Anmeldungsdatum: 24.07.2002
Beiträge: 1680
Wohnort oder Region: Pullach i. Isartal

Beitrag Verfasst am: 24.03.2003 11:56
Titel: Oberpfaffenhofen
Antworten mit Zitat

Björn, dazu ist mir bekannt, dass dort unter anderem ein Depot von 170 Hektar Größe ist. Es soll das größte unterirdische Tanklager in der BRD sein, welches von der IVG verwaltet wird. Hier sollen 100 Millionen Liter Treibstoff gelagert sein. das Eisenbahn-Schienennetz auf dem Depot soll über 16 Km lang sein. Gebaut wurde das Tanklager 1940 und wurde von der WIFO betrieben. Die WIFO gehörte mit weiteren 127 "Rüstungsfirmen" zur "Montan-Industriewerke GmbH", deren Rechtsnachfolgerin die IVG ist.
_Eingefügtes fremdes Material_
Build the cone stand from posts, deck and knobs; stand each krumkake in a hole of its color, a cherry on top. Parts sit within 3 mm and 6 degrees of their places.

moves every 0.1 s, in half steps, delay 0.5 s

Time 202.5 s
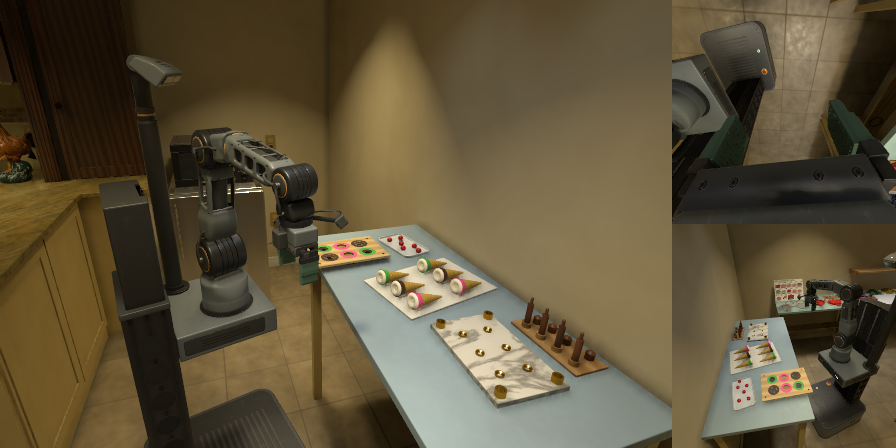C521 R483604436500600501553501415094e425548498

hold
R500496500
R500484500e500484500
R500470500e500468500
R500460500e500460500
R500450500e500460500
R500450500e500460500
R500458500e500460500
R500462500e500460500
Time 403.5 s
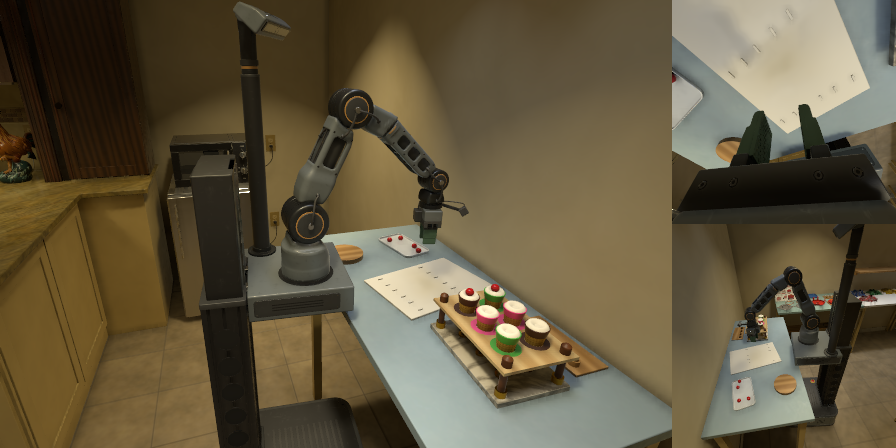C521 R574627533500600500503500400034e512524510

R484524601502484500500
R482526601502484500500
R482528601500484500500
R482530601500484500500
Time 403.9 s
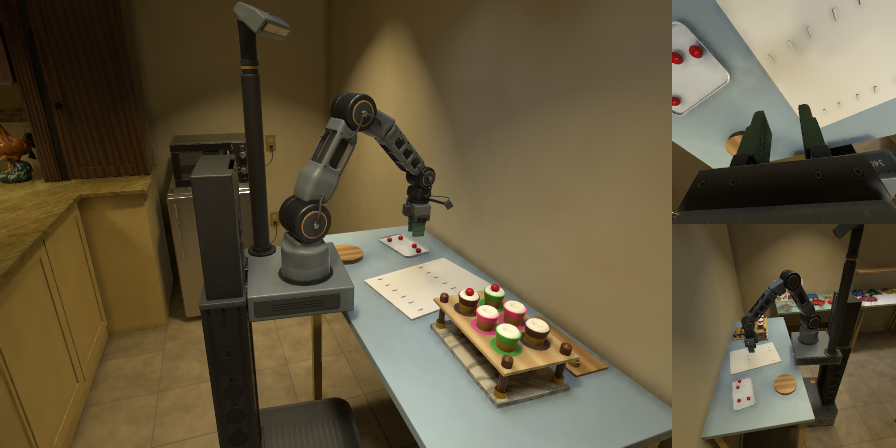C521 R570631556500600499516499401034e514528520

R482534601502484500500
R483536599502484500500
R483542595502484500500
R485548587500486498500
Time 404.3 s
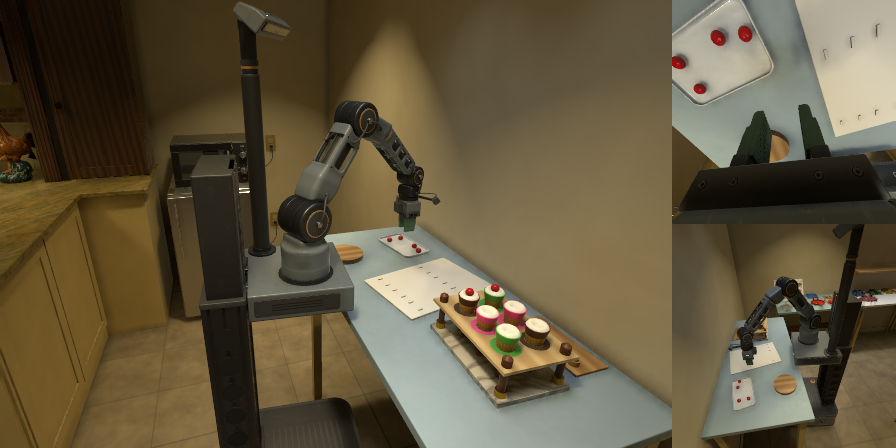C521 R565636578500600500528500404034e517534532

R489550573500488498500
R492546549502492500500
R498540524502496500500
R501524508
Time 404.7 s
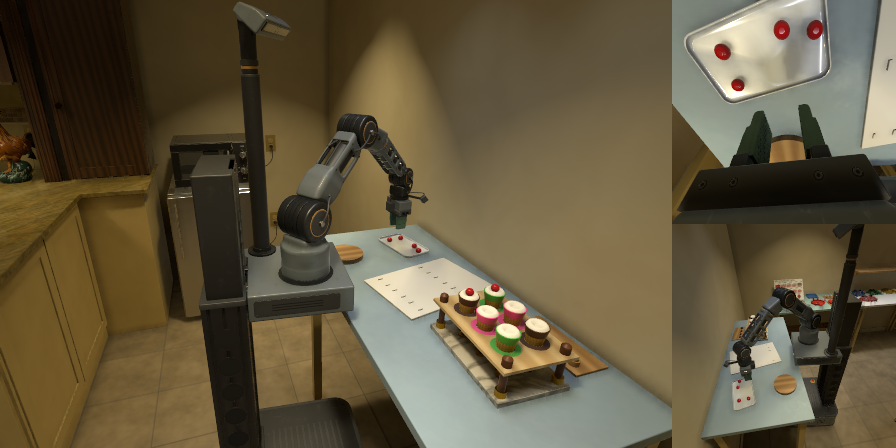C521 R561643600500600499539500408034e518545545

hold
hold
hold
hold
Direkt neben dem Depot war eine große Pionier-Kaserne (Ausbildungslager für Pipeline-Pioniere mit Gleisanlagen). Hier ist jetzt ein Gewerbepark entstanden.
Auf dem Depot-Gelände war auch eine Antennenanlage von der Bundesstelle für Fernmeldestatistik mit einer eigenen Zufahrt. Die Anlage ist aber vor ein paar Jahren rückgebaut worden.
Auffallend ist auch das Eisenbahn-Schienennetz auf der Strecke München - Herrsching. Hier ist Mitten auf freier Strecke ein größerer Rangierbahnhof. Von ihm zweigen mehrere Gleise zum ca. 5 Km entfernten Depot ab. So mancher Reisende, der das Depot nicht kennt, wundert sich über diese Rangiergleisnalagen.